Baranyi L, Okada N, Baranji K, Takizawa H, Okada H
Department of Molecular Biology, Nagoya City University School of Medicine, Japan.
Clin Exp Immunol. 1994 Oct;98(1):134-9. doi: 10.1111/j.1365-2249.1994.tb06619.x.
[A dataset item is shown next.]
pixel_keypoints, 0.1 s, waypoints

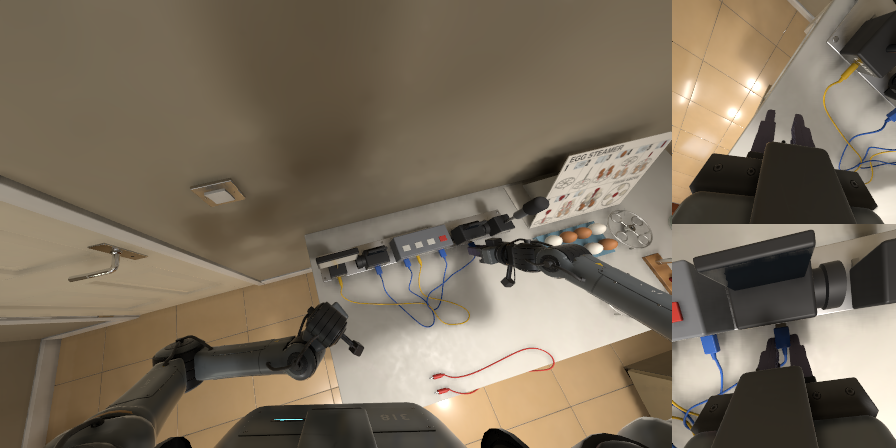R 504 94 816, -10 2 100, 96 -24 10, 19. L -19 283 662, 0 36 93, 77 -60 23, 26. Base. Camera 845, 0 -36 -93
Decay accelerating factor (DAF), membrane cofactor protein (MCP), complement receptor 1 and mouse Crry are cell surface-bound complement regulatory proteins capable of inhibiting C3 convertase activity on cell membranes, and therefore provide a substantial protection from attack by homologous complement activated either by the classical or by the alternative pathway. Decrease in complement regulatory activity might lead to spontaneous complement deposition and subsequent cell injury. MoAb 5I2 can inhibit the complement regulatory activity of molecules on rat cells, resulting in deposition of homologous complement. The antigen recognized by 5I2 MoAb in rats is homologous to mouse Crry. Fifteen to 20 h after infection with vaccinia virus, in vitro cultured KDH-8 rat hepatoma cells show a strong decrease in expression of Crry-like antigen, and proved to be sensitive to complement deposition when 1:5 diluted normal rat serum was added to the culture medium as a source of complement. Addition of complement to the cultured KDH-8 cells infected with a very low dose of vaccinia virus (1 plaque-forming unit (PFU)/1000 cells) substantially reduced spreading of virus infection in the cell culture, while inactivation of complement by heat or zymosan treatment abrogated the protective effect.
衰变加速因子(DAF)、膜辅因子蛋白(MCP)、补体受体1和小鼠Crry是细胞表面结合的补体调节蛋白,能够抑制细胞膜上的C3转化酶活性,因此能为细胞提供重要保护,使其免受经典途径或替代途径激活的同源补体的攻击。补体调节活性降低可能导致补体自发沉积并随后造成细胞损伤。单克隆抗体5I2可抑制大鼠细胞上分子的补体调节活性,导致同源补体沉积。5I2单克隆抗体在大鼠中识别的抗原与小鼠Crry同源。在用痘苗病毒感染15至20小时后,体外培养的KDH-8大鼠肝癌细胞显示Crry样抗原的表达大幅下降,并且当向培养基中添加1:5稀释的正常大鼠血清作为补体来源时,证明其对补体沉积敏感。向感染极低剂量痘苗病毒(1个空斑形成单位(PFU)/1000个细胞)的KDH-8培养细胞中添加补体,可显著减少病毒感染在细胞培养物中的扩散,而通过加热或酵母聚糖处理使补体失活则可消除这种保护作用。